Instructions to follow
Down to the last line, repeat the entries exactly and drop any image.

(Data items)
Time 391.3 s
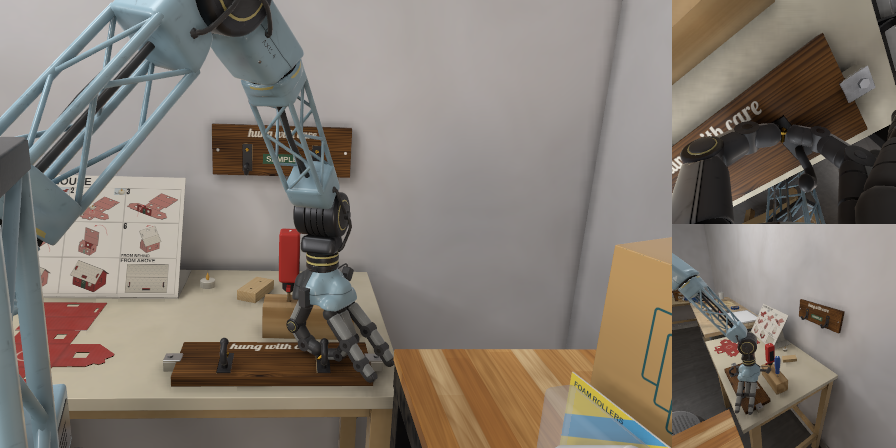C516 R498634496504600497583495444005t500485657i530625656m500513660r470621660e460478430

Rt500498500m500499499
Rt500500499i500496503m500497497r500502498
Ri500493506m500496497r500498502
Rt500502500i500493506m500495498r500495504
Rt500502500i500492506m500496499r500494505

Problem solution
Time 391.3 s
C516 R498634496504600497583495444005t500485657i530625656m500513660r470621660e460478430

Rt500498500m500499499
Rt500500499i500496503m500497497r500502498
Ri500493506m500496497r500498502
Rt500502500i500493506m500495498r500495504
Rt500502500i500492506m500496499r500494505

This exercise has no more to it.